Add to that the spread of cellphones and the declining response rate—from 80 percent when Murray started in polling to less than 10 percent now—and you have the makings of what Zukin called a “near crisis” in a New York Times opinion piece in 2015. “Polls and pollsters are going to be less reliable,” he wrote. “We may not even know when we are off base. What this means for 2016 is anybody’s guess.”

What it meant was that the polls got the national vote right (Clinton winning by two points), but the key state polls wrong. In Pennsylvania, for instance, Murray’s polls “were dead-on in Eastern Pennsylvania and the Pittsburgh suburbs,” he says, but in the rural center of the state failed to capture “historically blue-collar Democratic voters who were voting for Donald Trump and apparently didn’t talk to pollsters.”

Pennsylvania’s electoral votes went to a Republican presidential candidate for the first time since 1988, and Murray, who had been analyzing results for NBC in New York, returned late on election night to his hotel, the New York Hilton in Midtown, where Donald Trump had his victory party. “It was a real wake-up call,” he says. “There’s a lot more art now than science in it.
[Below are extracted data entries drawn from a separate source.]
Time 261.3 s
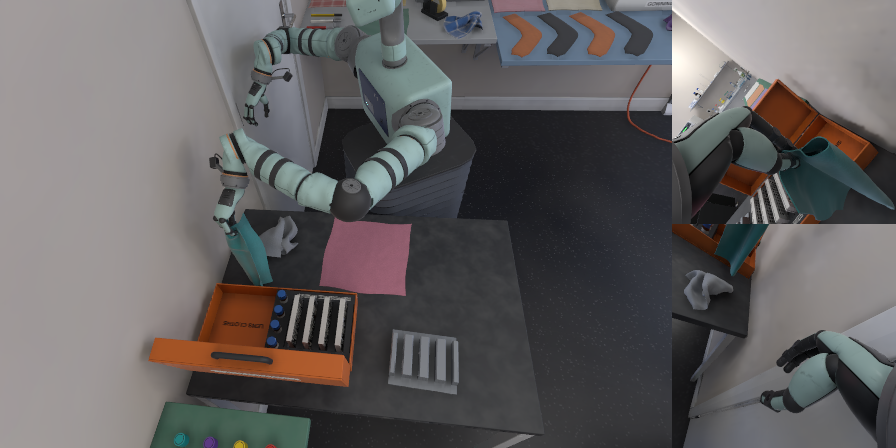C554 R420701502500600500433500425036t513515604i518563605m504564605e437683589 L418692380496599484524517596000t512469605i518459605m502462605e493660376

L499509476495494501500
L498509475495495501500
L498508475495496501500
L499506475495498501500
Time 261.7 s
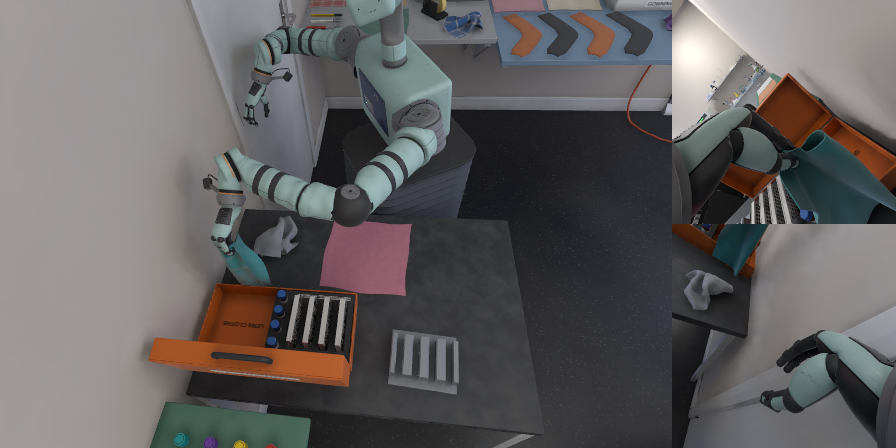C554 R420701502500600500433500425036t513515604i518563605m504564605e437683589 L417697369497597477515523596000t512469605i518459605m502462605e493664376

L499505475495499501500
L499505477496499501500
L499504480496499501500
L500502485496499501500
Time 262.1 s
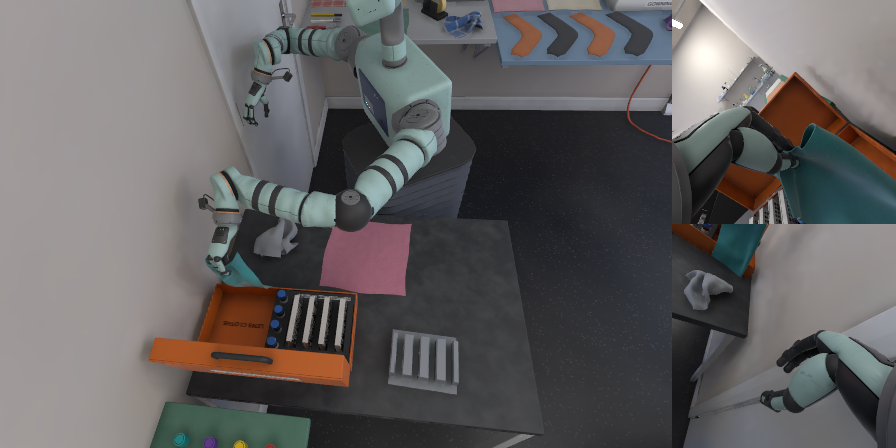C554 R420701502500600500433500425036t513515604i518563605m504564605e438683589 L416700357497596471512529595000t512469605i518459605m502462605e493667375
Our standard public-interest polling methodology is fairly sound. But with election polling we’re using a hammer to try to put in a screw.”

Murray has developed some new sampling models and is polling some key House races for the 2018 midterm elections. “The winds so far still favor the Democrats, but we’re not sure by how much,” he says.

But most of Monmouth’s polls since the 2016 election—about four per month—have asked people not how they will vote, but what they think about broader issues (health care, for instance, or immigration), which Murray regards as the higher purpose of the whole enterprise. “I think my job is to have the voice of the people at the table when decisions are being made,” he says. “It goes back to that whole Revolutionary War thing, thinking of putting the two together—the leaders and the people who had to deal with the decisions that they made. Somebody needs to feed back to the leaders what those people are feeling.”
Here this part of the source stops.